Tech & Privacy Reviewed Jul 2026

Section 230, Explained

Twenty-six words in a 1996 statute decide whether a website can be sued over what its users post. Here is what those words cover, what they don't, and where the Supreme Court has and hasn't weighed in.

In plain English

A website is not the 'publisher or speaker' of content someone else posted, and that shield holds even after the site is told the content is harmful. Congress wrote broad immunity into the statute, and courts have read it broadly ever since.

Zeran v. America Online, Inc., 129 F.3d 327 (4th Cir., 1997)

Section 230 of the Communications Decency Act is a single federal statute that shapes almost everything about how comment sections, review sites, and social platforms operate. It was enacted in 1996, long before most of today's internet existed, and it has barely been amended since. Understanding it means reading two short subsections, and then understanding one case that decided what they mean in real cases.

What the statute actually says

Section 230(c)(1) is the famous part: "No provider or user of an interactive computer service shall be treated as the publisher or speaker of any information provided by another information content provider." Read plainly, that sentence is 26 words, which is why it is sometimes called "the 26 words that created the internet." It means a website is not legally the author of what its users write. If a user posts something defamatory, the user can be sued for it; the hosting site generally cannot be treated as if it wrote the post itself.

Section 230(c)(2) does separate work. It immunizes providers and users for good-faith decisions to restrict access to material they consider obscene, lewd, harassing, or otherwise objectionable, whether or not that material is constitutionally protected, and for actions taken to help others filter that kind of content. In plain terms: a platform that moderates content in good faith, even overzealously, is generally protected from being sued over the moderation decision itself.

Why Zeran matters as much as the text

The statutory language does not, by itself, answer the hard question: does immunity survive once a platform is notified that specific content is false or harmful? In Zeran v. America Online, Inc., the Fourth Circuit said yes. An unknown poster used AOL message boards to advertise, falsely, that Kenneth Zeran was selling shirts glorifying the Oklahoma City bombing, complete with his home phone number. Zeran told AOL repeatedly and it left the posts up. The court held that Section 230 immunity applies regardless of notice: treating a notified platform as a liable "distributor" rather than an immune "publisher" would defeat the point of the statute, which Congress intended to encourage platforms to self-regulate without fear of being sued into caution or silence. Zeran became the template nearly every later court has followed in reading Section 230 broadly, and as of 2026-07-12 no Supreme Court decision has narrowed that central rule.

What Gonzalez v.

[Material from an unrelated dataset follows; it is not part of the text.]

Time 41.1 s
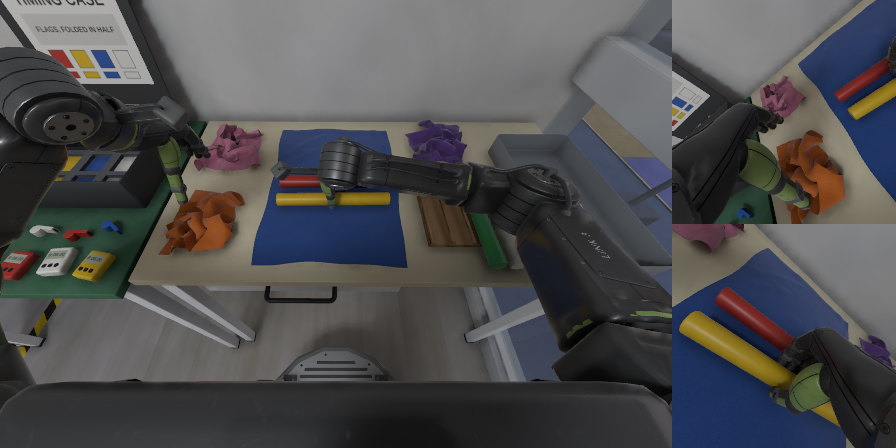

Google did and did not do

In 2023, the Supreme Court took up Gonzalez v. Google LLC, a case asking whether Section 230 shields YouTube's algorithmic recommendations, not just the underlying videos. It is tempting to describe the outcome as a Section 230 ruling. It was not. The Court issued a short, unsigned opinion that declined to reach the Section 230 question at all, because the companion case decided the same day, Twitter, Inc. v. Taamneh, unanimously held that the plaintiffs' underlying antiterrorism claims failed on their own terms regardless of Section 230. Since the complaint stated little if any claim for relief independent of the statute, the Court vacated the Ninth Circuit's judgment and remanded for further consideration given Taamneh, without deciding whether algorithmic recommendations fall inside or outside Section 230's shield. Section 230 came out of Gonzalez exactly as it went in: no holding altered, narrowed, or expanded it.

That leaves a real, unresolved fault line. Courts still disagree at the margins about claims that try to plead around Section 230 by targeting a platform's own algorithmic conduct or product design, rather than the third-party content itself, and Gonzalez left that precise question open rather than resolving it. Congress has introduced reform bills targeting Section 230 repeatedly since 2020, and none had been enacted as of this writing; the status of any such bill should be checked against congress.gov before relying on it, since it changes often. Section 230 remains one of the most litigated and most politically contested statutes in tech law, defended by some as the rule that makes open, user-generated platforms possible at all, and criticized by others as letting platforms avoid accountability for harm their design choices help cause.

Common questions

Did the Supreme Court get rid of Section 230 in Gonzalez v. Google?

No. The Court avoided the Section 230 question entirely by resolving the case on other grounds, tied to the related Twitter v. Taamneh ruling issued the same day. Section 230 is unchanged as of 2026-07-12.

Does Section 230 protect a website if it knows about defamatory content and leaves it up?

Generally yes, under Zeran v. AOL. Knowledge or notice does not by itself strip a platform of Section 230 immunity for content someone else posted.

Is Section 230 the same as the First Amendment?

No. Section 230 is a separate federal statutory immunity from civil liability. It does not derive from, and does not replace, First Amendment protection for speech.